The old man’s hands stopped. He put down the statue, took his scarf from his shoulder, and wiped his hands, his neck, and his dripping face. He then tenderly wiped the mother-birthing-baby figurine with the same filthy cloth. With an expression of satisfaction, he caressed the baby’s head while smiling and making funny faces at it.
I realized that this meant he was finished and would leave mother and baby at the intense moment of life beginning. Setting his creation down, he took a cigarette from his pocket, lit it, and started to blow smoke in concentric circles. I watched the circles disappear into the air for a few moments, then looked down at the other works that were spread out on the ground.

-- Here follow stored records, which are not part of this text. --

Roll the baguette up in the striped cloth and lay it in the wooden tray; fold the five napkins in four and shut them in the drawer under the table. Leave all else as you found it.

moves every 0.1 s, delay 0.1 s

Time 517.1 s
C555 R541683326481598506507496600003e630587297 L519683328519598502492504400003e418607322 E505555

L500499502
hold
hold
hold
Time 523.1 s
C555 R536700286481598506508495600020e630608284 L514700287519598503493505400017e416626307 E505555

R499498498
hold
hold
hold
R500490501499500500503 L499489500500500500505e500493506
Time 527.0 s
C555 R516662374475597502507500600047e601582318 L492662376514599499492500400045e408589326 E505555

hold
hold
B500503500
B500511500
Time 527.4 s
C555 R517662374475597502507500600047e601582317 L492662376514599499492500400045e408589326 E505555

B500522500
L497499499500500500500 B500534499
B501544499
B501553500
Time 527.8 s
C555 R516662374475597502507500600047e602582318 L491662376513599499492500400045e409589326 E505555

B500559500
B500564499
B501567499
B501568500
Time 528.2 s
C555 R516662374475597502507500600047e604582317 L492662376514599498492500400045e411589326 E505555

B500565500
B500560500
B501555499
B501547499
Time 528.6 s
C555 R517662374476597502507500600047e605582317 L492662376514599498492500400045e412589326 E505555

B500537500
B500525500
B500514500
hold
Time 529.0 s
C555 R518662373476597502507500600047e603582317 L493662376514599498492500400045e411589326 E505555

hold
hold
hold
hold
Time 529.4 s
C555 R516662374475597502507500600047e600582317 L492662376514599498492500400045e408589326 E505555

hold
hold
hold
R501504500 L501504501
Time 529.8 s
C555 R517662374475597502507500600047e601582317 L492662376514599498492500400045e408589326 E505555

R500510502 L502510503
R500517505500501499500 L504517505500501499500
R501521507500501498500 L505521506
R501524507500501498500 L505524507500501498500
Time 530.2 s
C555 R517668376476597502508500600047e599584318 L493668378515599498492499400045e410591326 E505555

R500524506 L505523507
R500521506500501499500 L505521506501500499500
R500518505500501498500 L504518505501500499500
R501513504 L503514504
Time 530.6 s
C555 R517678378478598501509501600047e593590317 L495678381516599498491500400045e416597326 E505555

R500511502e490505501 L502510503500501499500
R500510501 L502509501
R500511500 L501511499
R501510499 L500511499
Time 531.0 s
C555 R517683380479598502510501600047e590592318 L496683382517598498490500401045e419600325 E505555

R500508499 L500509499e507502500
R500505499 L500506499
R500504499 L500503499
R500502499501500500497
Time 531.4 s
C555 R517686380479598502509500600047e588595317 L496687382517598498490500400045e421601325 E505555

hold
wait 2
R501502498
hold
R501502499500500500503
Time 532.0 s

There was a boy holding his penis, peeing. A brood of snakes engaged in a choreographed dance on a goddess’s head. A big fish, in the mouth of which perched a smaller fish, in the mouth of which was an even smaller fish. A baby with a mischievous smile, sitting cross-legged on a big flower, his chin supported by his hand, lost in thought.
But I wasn’t satisfied just by looking; I wanted to keep one, or more than one, of these modest but evocative creations.
I dropped onto my knees. The old man tilted his head slightly to squint at me, then went back to blowing smoke rings. He paid me no more attention than if I were one of the many solitary ghosts that had wandered all the way from ancient China to this deserted land.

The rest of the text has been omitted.